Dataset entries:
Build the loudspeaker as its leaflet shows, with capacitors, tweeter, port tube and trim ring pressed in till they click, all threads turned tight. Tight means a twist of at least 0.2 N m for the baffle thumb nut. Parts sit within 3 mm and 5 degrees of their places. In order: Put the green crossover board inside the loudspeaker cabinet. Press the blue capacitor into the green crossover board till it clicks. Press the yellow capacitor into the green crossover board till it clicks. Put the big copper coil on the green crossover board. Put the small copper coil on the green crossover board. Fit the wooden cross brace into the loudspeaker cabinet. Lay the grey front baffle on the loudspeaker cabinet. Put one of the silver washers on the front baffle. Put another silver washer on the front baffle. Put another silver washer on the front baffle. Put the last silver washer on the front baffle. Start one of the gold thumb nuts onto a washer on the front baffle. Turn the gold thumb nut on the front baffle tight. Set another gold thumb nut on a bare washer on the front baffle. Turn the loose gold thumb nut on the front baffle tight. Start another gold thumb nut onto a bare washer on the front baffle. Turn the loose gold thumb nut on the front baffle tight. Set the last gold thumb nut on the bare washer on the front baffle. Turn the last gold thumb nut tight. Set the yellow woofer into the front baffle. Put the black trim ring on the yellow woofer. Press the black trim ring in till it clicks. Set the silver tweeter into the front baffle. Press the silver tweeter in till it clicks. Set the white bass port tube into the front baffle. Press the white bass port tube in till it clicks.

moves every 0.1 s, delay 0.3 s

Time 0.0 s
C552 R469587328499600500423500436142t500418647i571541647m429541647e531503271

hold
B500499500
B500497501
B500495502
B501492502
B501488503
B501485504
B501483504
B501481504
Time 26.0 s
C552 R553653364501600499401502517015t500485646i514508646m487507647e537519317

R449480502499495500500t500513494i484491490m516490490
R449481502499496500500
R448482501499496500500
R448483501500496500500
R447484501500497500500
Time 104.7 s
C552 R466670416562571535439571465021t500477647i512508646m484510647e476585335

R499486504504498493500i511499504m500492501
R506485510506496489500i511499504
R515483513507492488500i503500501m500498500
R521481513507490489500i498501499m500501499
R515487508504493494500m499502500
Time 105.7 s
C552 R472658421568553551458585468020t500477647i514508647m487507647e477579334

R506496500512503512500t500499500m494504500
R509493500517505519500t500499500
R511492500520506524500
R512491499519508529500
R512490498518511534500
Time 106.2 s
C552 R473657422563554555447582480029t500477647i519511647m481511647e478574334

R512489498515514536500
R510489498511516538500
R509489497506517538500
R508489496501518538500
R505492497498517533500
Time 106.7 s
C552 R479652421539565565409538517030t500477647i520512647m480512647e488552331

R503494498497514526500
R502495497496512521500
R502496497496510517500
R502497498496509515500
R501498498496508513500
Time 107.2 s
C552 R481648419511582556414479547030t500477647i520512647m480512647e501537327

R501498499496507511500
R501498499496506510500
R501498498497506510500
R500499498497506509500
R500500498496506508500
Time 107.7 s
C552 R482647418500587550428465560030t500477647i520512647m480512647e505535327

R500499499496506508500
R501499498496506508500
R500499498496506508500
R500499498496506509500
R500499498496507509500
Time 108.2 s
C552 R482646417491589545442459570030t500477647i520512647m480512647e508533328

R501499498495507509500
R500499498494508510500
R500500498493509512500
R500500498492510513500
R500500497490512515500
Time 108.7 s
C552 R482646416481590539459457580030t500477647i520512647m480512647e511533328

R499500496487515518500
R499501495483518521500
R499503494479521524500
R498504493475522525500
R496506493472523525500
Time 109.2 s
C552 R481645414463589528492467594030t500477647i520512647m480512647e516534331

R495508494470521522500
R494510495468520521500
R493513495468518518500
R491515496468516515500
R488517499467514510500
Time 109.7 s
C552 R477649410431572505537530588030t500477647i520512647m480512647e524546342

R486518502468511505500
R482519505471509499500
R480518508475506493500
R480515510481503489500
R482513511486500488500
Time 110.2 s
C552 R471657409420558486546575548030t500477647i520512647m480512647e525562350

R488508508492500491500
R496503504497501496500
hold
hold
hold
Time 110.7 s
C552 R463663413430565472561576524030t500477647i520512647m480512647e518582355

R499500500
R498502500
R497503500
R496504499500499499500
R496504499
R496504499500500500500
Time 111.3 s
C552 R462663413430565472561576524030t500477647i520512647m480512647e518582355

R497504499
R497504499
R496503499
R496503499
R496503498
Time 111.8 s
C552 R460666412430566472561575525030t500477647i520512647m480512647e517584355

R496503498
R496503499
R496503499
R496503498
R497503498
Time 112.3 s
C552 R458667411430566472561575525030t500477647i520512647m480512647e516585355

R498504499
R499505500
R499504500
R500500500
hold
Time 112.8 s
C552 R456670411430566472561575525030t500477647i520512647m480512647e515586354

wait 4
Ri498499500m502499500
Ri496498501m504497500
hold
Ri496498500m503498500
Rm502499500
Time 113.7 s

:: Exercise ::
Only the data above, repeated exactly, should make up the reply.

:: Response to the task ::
Build the loudspeaker as its leaflet shows, with capacitors, tweeter, port tube and trim ring pressed in till they click, all threads turned tight. Tight means a twist of at least 0.2 N m for the baffle thumb nut. Parts sit within 3 mm and 5 degrees of their places. In order: Put the green crossover board inside the loudspeaker cabinet. Press the blue capacitor into the green crossover board till it clicks. Press the yellow capacitor into the green crossover board till it clicks. Put the big copper coil on the green crossover board. Put the small copper coil on the green crossover board. Fit the wooden cross brace into the loudspeaker cabinet. Lay the grey front baffle on the loudspeaker cabinet. Put one of the silver washers on the front baffle. Put another silver washer on the front baffle. Put another silver washer on the front baffle. Put the last silver washer on the front baffle. Start one of the gold thumb nuts onto a washer on the front baffle. Turn the gold thumb nut on the front baffle tight. Set another gold thumb nut on a bare washer on the front baffle. Turn the loose gold thumb nut on the front baffle tight. Start another gold thumb nut onto a bare washer on the front baffle. Turn the loose gold thumb nut on the front baffle tight. Set the last gold thumb nut on the bare washer on the front baffle. Turn the last gold thumb nut tight. Set the yellow woofer into the front baffle. Put the black trim ring on the yellow woofer. Press the black trim ring in till it clicks. Set the silver tweeter into the front baffle. Press the silver tweeter in till it clicks. Set the white bass port tube into the front baffle. Press the white bass port tube in till it clicks.

moves every 0.1 s, delay 0.3 s

Time 0.0 s
C552 R469587328499600500423500436142t500418647i571541647m429541647e531503271

hold
B500499500
B500497501
B500495502
B501492502
B501488503
B501485504
B501483504
B501481504
Time 26.0 s
C552 R553653364501600499401502517015t500485646i514508646m487507647e537519317

R449480502499495500500t500513494i484491490m516490490
R449481502499496500500
R448482501499496500500
R448483501500496500500
R447484501500497500500
Time 104.7 s
C552 R466670416562571535439571465021t500477647i512508646m484510647e476585335

R499486504504498493500i511499504m500492501
R506485510506496489500i511499504
R515483513507492488500i503500501m500498500
R521481513507490489500i498501499m500501499
R515487508504493494500m499502500
Time 105.7 s
C552 R472658421568553551458585468020t500477647i514508647m487507647e477579334

R506496500512503512500t500499500m494504500
R509493500517505519500t500499500
R511492500520506524500
R512491499519508529500
R512490498518511534500
Time 106.2 s
C552 R473657422563554555447582480029t500477647i519511647m481511647e478574334

R512489498515514536500
R510489498511516538500
R509489497506517538500
R508489496501518538500
R505492497498517533500
Time 106.7 s
C552 R479652421539565565409538517030t500477647i520512647m480512647e488552331

R503494498497514526500
R502495497496512521500
R502496497496510517500
R502497498496509515500
R501498498496508513500
Time 107.2 s
C552 R481648419511582556414479547030t500477647i520512647m480512647e501537327

R501498499496507511500
R501498499496506510500
R501498498497506510500
R500499498497506509500
R500500498496506508500
Time 107.7 s
C552 R482647418500587550428465560030t500477647i520512647m480512647e505535327

R500499499496506508500
R501499498496506508500
R500499498496506508500
R500499498496506509500
R500499498496507509500
Time 108.2 s
C552 R482646417491589545442459570030t500477647i520512647m480512647e508533328

R501499498495507509500
R500499498494508510500
R500500498493509512500
R500500498492510513500
R500500497490512515500
Time 108.7 s
C552 R482646416481590539459457580030t500477647i520512647m480512647e511533328

R499500496487515518500
R499501495483518521500
R499503494479521524500
R498504493475522525500
R496506493472523525500
Time 109.2 s
C552 R481645414463589528492467594030t500477647i520512647m480512647e516534331

R495508494470521522500
R494510495468520521500
R493513495468518518500
R491515496468516515500
R488517499467514510500
Time 109.7 s
C552 R477649410431572505537530588030t500477647i520512647m480512647e524546342

R486518502468511505500
R482519505471509499500
R480518508475506493500
R480515510481503489500
R482513511486500488500
Time 110.2 s
C552 R471657409420558486546575548030t500477647i520512647m480512647e525562350

R488508508492500491500
R496503504497501496500
hold
hold
hold
Time 110.7 s
C552 R463663413430565472561576524030t500477647i520512647m480512647e518582355

R499500500
R498502500
R497503500
R496504499500499499500
R496504499
R496504499500500500500
Time 111.3 s
C552 R462663413430565472561576524030t500477647i520512647m480512647e518582355

R497504499
R497504499
R496503499
R496503499
R496503498
Time 111.8 s
C552 R460666412430566472561575525030t500477647i520512647m480512647e517584355

R496503498
R496503499
R496503499
R496503498
R497503498
Time 112.3 s
C552 R458667411430566472561575525030t500477647i520512647m480512647e516585355

R498504499
R499505500
R499504500
R500500500
hold
Time 112.8 s
C552 R456670411430566472561575525030t500477647i520512647m480512647e515586354

wait 4
Ri498499500m502499500
Ri496498501m504497500
hold
Ri496498500m503498500
Rm502499500
Time 113.7 s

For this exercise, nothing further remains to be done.